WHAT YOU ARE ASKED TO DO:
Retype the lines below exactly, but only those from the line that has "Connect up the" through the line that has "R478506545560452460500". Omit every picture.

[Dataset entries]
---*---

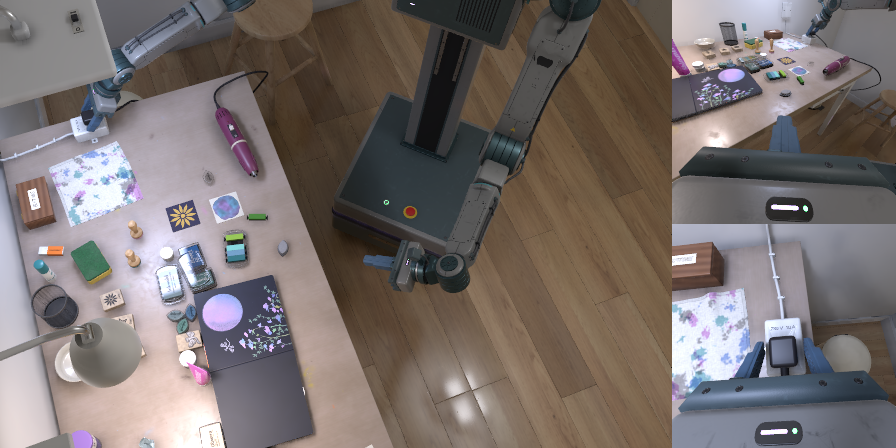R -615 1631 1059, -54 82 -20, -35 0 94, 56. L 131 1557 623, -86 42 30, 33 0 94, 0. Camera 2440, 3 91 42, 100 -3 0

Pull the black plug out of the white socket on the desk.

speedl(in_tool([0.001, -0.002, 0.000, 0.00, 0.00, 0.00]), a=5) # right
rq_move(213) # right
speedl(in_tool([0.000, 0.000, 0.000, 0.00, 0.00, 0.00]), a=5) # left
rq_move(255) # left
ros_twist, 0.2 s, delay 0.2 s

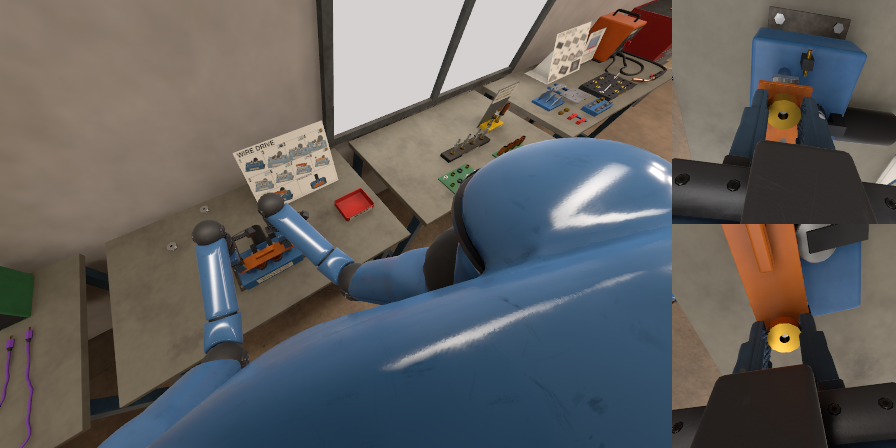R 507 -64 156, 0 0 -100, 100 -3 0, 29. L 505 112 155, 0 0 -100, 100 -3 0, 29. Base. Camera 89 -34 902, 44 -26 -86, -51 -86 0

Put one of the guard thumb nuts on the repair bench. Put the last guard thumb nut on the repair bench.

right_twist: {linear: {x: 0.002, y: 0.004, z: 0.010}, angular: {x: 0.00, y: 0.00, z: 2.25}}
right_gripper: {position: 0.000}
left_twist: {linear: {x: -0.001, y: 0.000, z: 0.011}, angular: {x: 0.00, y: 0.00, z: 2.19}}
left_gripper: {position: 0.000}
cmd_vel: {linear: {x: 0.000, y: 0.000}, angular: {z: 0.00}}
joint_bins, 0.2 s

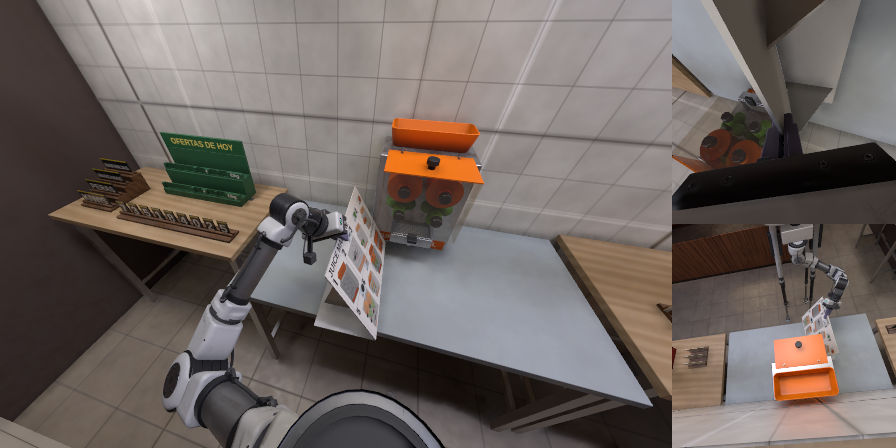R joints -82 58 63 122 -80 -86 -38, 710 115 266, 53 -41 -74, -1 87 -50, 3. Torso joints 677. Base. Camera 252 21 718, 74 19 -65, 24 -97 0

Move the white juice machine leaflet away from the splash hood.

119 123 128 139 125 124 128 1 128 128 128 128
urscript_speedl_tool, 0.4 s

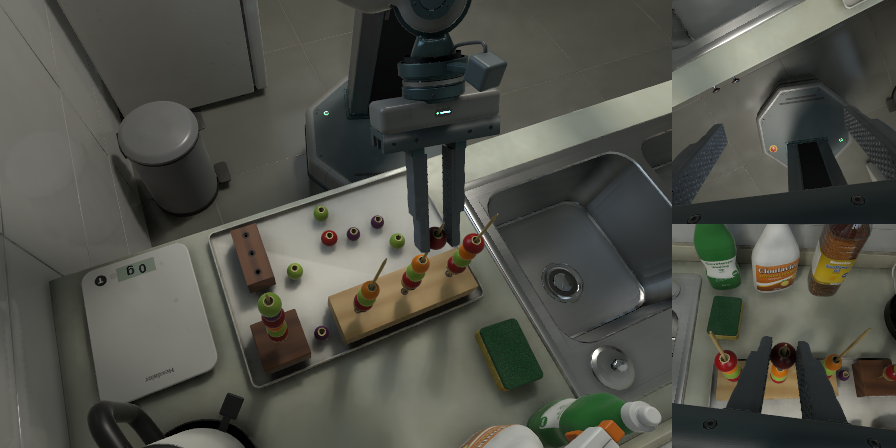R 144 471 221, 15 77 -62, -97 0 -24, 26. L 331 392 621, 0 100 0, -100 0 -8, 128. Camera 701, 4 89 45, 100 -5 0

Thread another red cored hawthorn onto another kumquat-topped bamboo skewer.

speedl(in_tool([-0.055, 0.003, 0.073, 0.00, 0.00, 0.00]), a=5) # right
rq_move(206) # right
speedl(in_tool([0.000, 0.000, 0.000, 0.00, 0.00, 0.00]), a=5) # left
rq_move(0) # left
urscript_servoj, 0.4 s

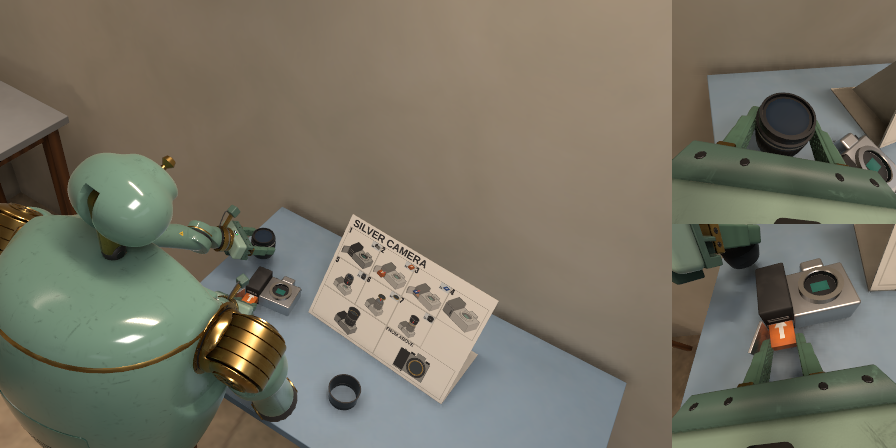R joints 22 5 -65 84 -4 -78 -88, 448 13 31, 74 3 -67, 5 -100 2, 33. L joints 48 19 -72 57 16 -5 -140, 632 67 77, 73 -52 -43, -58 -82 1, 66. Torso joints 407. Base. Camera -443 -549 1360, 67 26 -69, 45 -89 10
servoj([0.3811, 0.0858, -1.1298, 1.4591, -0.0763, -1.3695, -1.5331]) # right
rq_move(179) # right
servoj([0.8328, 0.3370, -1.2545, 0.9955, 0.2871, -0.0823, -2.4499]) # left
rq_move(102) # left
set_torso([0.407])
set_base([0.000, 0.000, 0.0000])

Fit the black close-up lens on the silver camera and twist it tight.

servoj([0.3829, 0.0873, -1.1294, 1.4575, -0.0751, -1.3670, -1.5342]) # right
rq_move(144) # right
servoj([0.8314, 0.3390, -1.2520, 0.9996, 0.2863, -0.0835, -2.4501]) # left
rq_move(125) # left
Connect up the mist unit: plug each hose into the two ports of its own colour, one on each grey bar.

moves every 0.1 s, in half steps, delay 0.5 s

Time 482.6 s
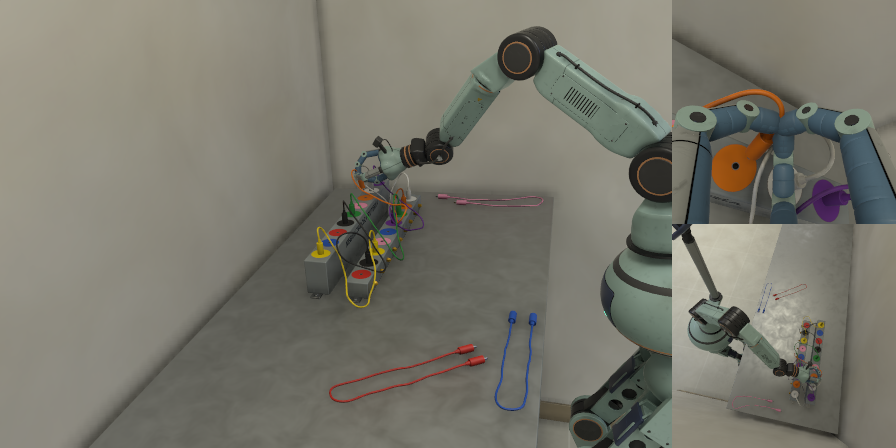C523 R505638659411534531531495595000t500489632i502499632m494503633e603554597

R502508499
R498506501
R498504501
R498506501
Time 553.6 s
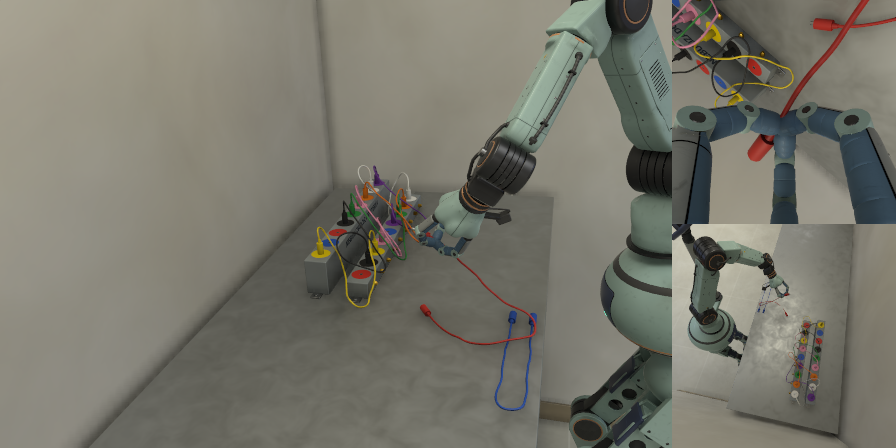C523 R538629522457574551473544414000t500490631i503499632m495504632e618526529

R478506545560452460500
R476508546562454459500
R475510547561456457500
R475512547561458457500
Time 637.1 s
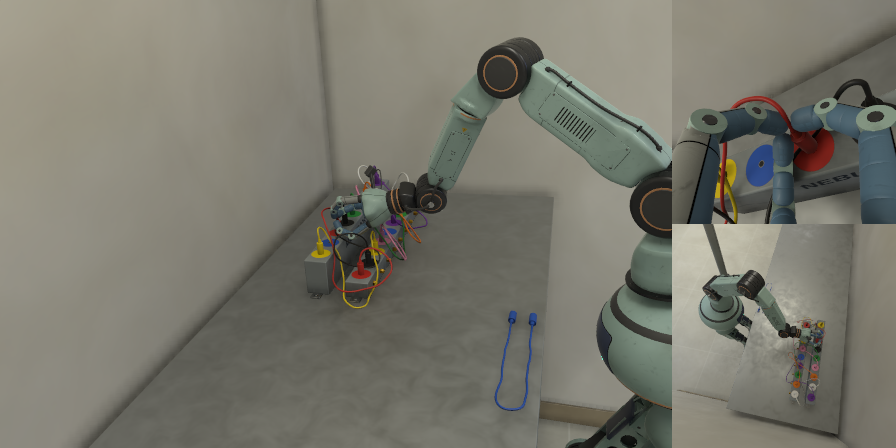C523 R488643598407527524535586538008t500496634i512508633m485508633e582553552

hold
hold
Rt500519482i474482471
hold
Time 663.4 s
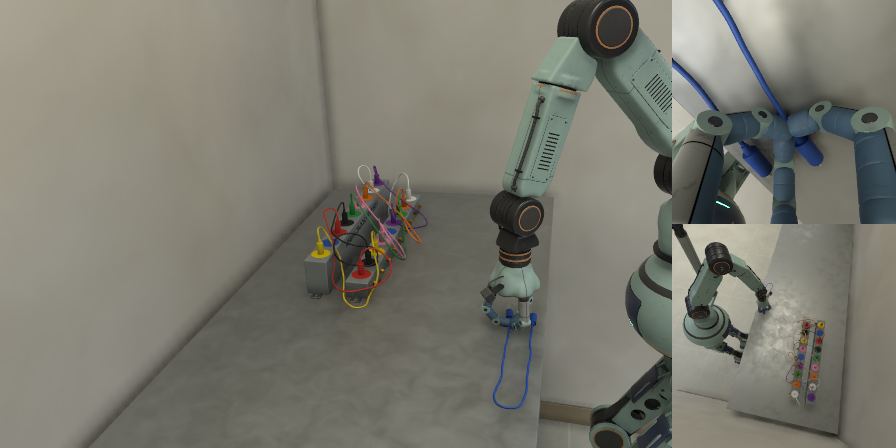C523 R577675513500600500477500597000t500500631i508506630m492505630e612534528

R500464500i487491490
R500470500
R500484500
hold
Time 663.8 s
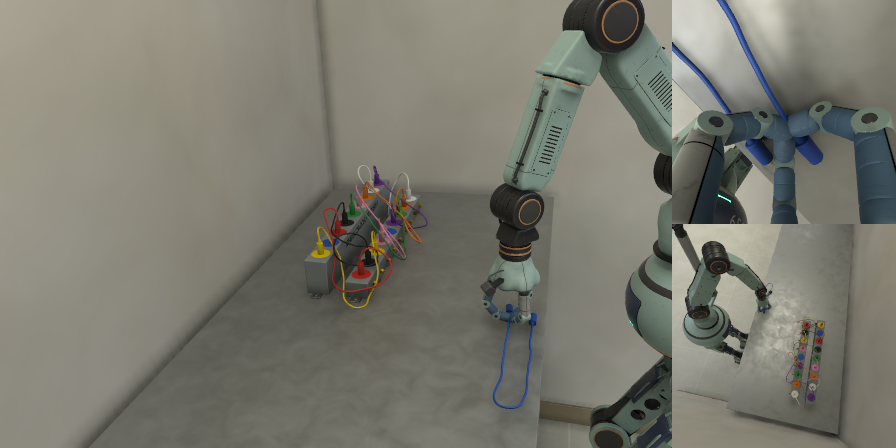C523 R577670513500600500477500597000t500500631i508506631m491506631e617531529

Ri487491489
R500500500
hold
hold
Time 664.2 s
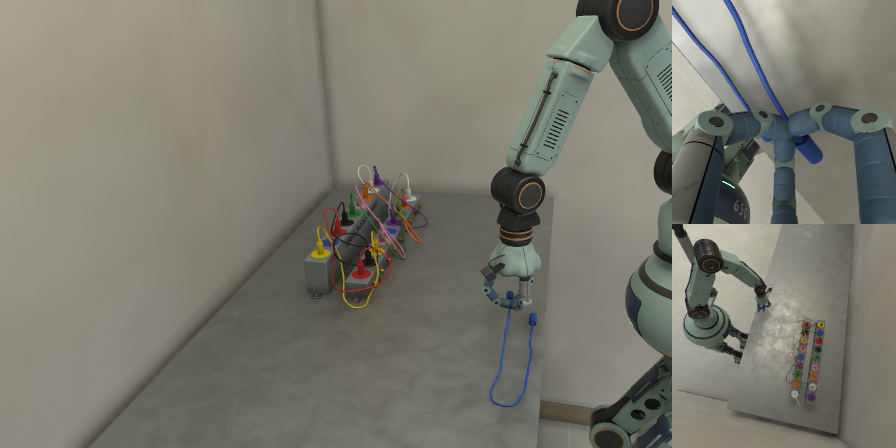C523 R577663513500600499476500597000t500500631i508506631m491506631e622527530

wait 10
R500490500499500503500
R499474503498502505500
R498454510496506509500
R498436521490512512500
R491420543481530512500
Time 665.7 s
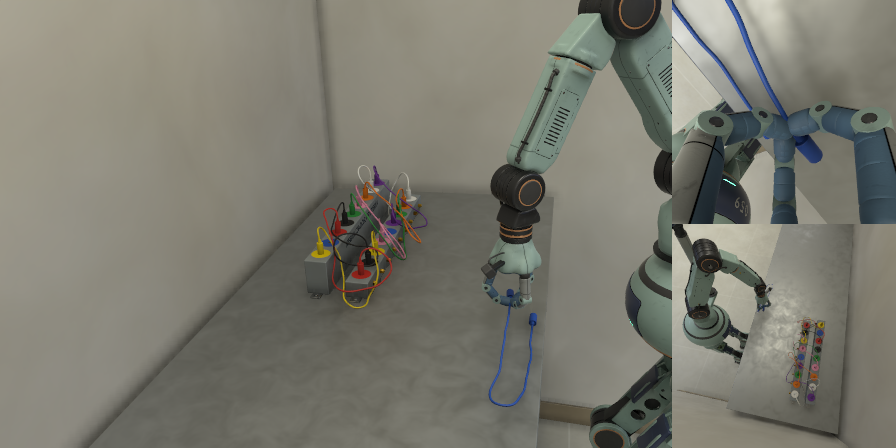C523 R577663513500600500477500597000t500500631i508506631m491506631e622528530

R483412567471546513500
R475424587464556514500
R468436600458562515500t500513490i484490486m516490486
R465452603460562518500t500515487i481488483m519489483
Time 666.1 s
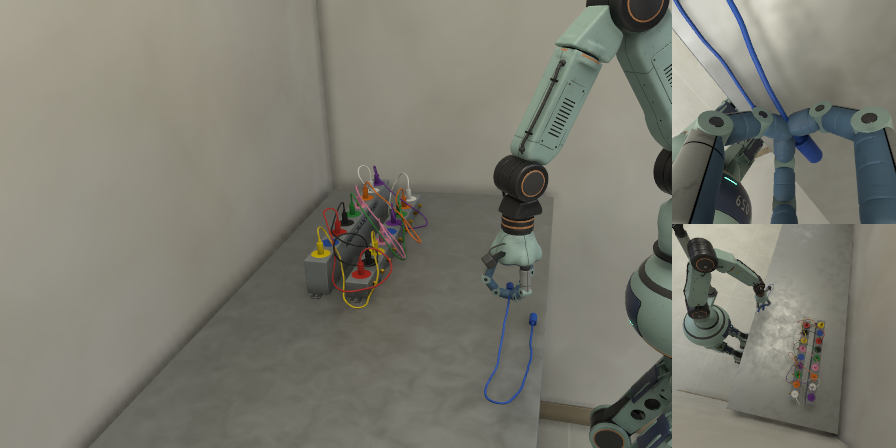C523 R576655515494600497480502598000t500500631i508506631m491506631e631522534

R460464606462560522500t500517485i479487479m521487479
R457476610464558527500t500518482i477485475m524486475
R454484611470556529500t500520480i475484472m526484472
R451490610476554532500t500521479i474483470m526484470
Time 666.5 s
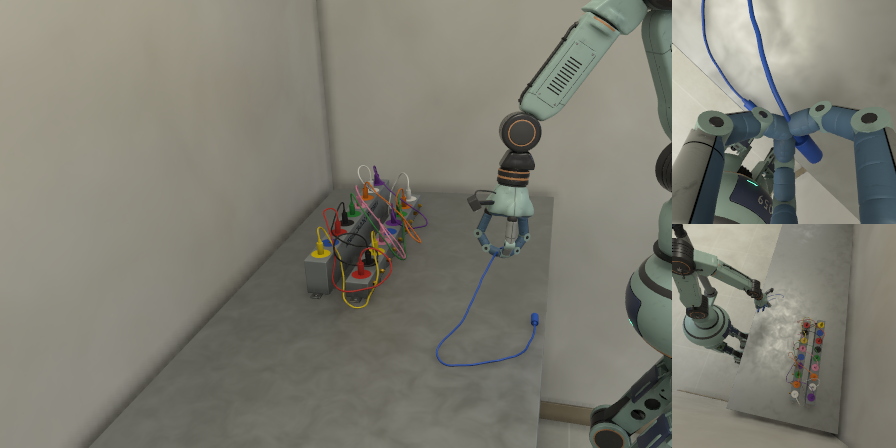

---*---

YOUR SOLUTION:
Connect up the mist unit: plug each hose into the two ports of its own colour, one on each grey bar.

moves every 0.1 s, in half steps, delay 0.5 s

Time 482.6 s
C523 R505638659411534531531495595000t500489632i502499632m494503633e603554597

R502508499
R498506501
R498504501
R498506501
Time 553.6 s
C523 R538629522457574551473544414000t500490631i503499632m495504632e618526529

R478506545560452460500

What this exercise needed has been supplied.